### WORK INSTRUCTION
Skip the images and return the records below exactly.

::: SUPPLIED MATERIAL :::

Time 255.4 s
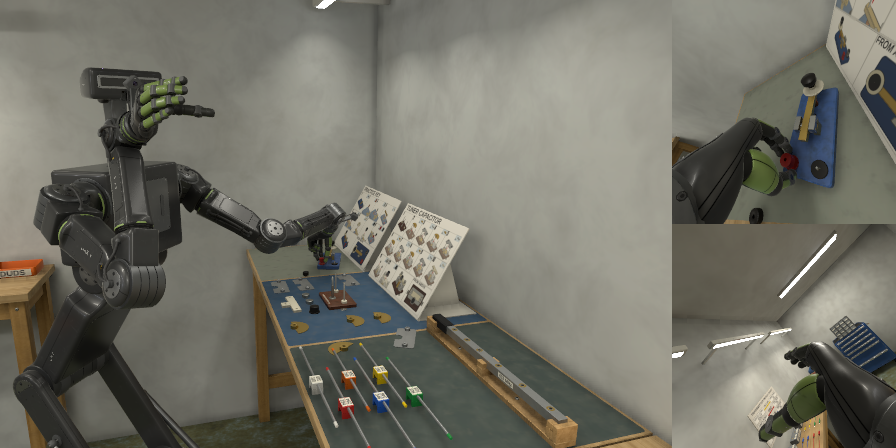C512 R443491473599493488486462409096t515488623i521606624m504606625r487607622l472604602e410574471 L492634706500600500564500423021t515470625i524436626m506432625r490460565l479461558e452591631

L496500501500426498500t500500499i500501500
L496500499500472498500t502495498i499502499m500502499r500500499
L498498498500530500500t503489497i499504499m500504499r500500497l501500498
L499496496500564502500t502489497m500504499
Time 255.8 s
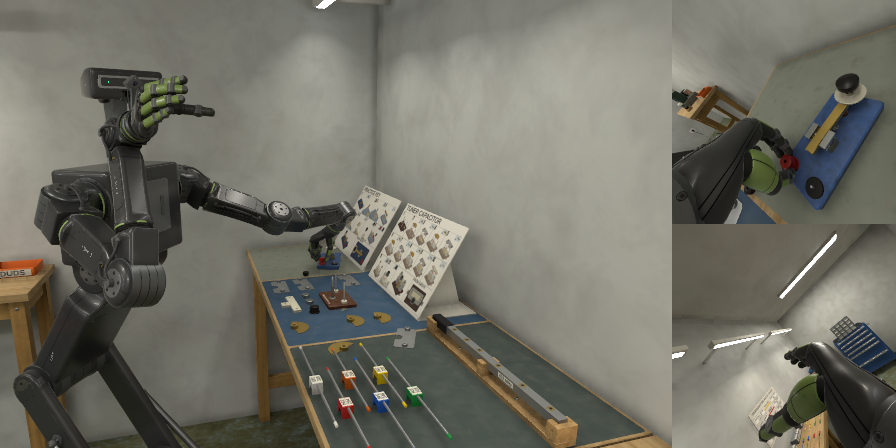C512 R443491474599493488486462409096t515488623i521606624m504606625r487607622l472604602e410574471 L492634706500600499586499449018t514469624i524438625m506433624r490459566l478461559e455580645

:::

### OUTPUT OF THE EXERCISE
Time 255.4 s
C512 R443491473599493488486462409096t515488623i521606624m504606625r487607622l472604602e410574471 L492634706500600500564500423021t515470625i524436626m506432625r490460565l479461558e452591631

L496500501500426498500t500500499i500501500
L496500499500472498500t502495498i499502499m500502499r500500499
L498498498500530500500t503489497i499504499m500504499r500500497l501500498
L499496496500564502500t502489497m500504499
Time 255.8 s
C512 R443491474599493488486462409096t515488623i521606624m504606625r487607622l472604602e410574471 L492634706500600499586499449018t514469624i524438625m506433624r490459566l478461559e455580645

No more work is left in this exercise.